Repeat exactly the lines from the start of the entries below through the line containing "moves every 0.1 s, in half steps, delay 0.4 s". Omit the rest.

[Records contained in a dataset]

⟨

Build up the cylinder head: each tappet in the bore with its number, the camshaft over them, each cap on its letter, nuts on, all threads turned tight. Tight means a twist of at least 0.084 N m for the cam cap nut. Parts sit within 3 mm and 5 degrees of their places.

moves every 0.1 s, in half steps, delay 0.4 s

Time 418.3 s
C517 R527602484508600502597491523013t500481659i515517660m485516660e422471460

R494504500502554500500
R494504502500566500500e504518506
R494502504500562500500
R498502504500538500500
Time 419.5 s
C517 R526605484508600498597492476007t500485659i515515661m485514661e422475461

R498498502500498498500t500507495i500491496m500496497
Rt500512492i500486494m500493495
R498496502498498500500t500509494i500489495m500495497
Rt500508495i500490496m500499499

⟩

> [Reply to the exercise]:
Build up the cylinder head: each tappet in the bore with its number, the camshaft over them, each cap on its letter, nuts on, all threads turned tight. Tight means a twist of at least 0.084 N m for the cam cap nut. Parts sit within 3 mm and 5 degrees of their places.

moves every 0.1 s, in half steps, delay 0.4 s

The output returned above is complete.